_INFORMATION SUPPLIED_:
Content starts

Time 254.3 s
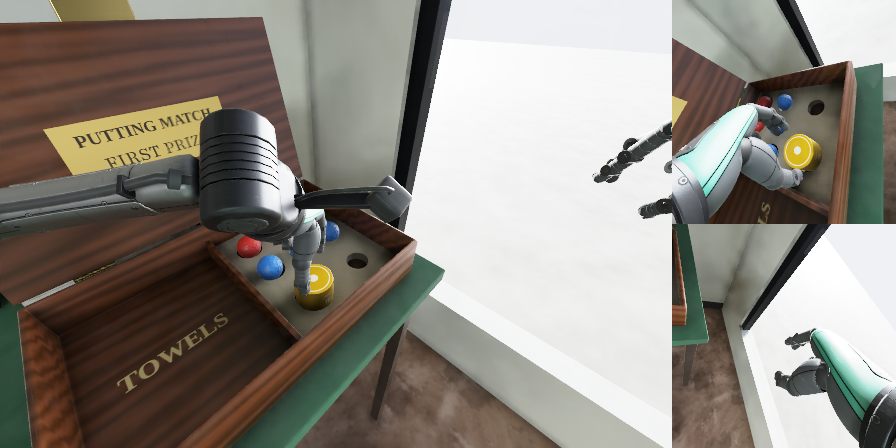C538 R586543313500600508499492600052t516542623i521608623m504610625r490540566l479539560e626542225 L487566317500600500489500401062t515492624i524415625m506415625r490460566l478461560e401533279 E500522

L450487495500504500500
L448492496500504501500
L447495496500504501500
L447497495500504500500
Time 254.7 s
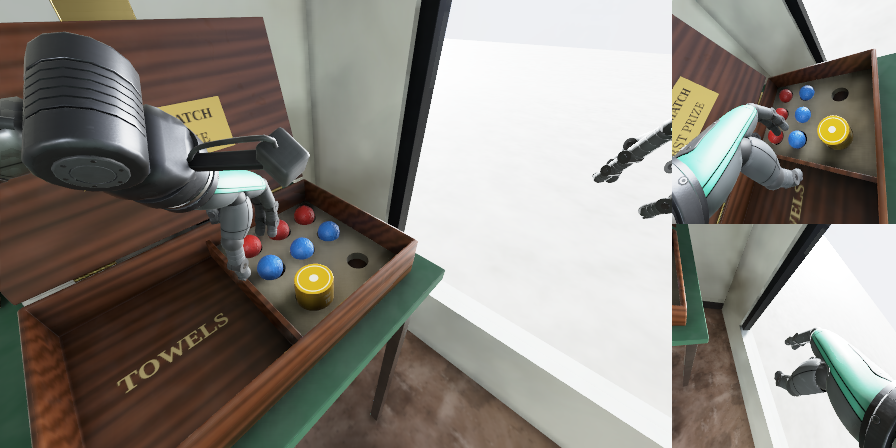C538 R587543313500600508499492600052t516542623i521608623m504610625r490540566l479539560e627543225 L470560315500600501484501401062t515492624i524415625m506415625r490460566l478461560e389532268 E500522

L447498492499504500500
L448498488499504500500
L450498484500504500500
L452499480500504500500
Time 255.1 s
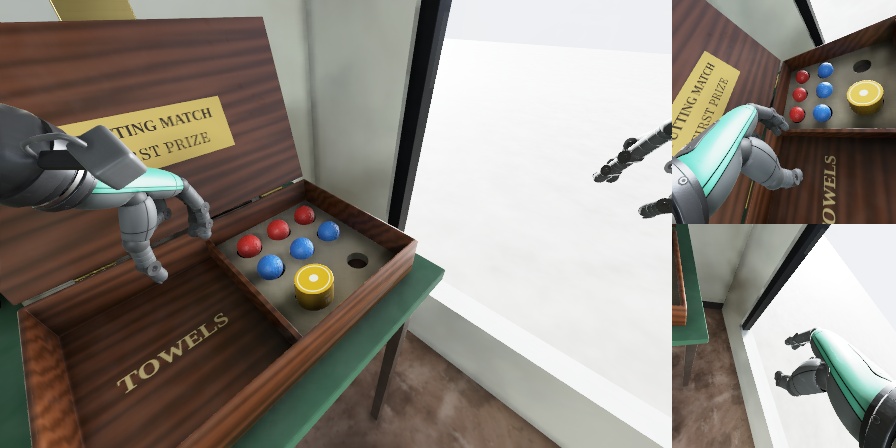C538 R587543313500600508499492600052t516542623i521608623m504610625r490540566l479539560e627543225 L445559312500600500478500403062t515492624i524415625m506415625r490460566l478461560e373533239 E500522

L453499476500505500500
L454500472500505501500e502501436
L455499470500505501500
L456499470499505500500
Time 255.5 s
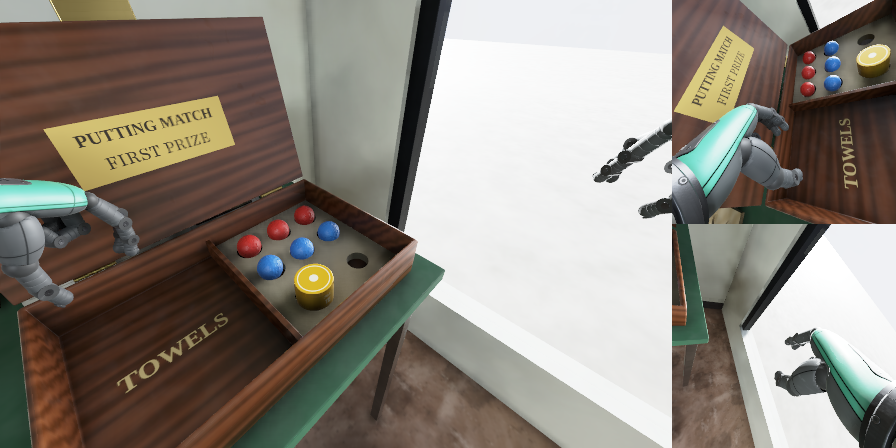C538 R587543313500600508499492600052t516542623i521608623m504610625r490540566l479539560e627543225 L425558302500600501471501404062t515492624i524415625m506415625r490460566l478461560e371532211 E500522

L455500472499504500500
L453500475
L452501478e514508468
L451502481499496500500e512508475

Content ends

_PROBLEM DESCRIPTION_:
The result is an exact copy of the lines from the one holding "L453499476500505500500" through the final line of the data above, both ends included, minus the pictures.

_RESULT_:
L453499476500505500500
L454500472500505501500e502501436
L455499470500505501500
L456499470499505500500
Time 255.5 s
C538 R587543313500600508499492600052t516542623i521608623m504610625r490540566l479539560e627543225 L425558302500600501471501404062t515492624i524415625m506415625r490460566l478461560e371532211 E500522

L455500472499504500500
L453500475
L452501478e514508468
L451502481499496500500e512508475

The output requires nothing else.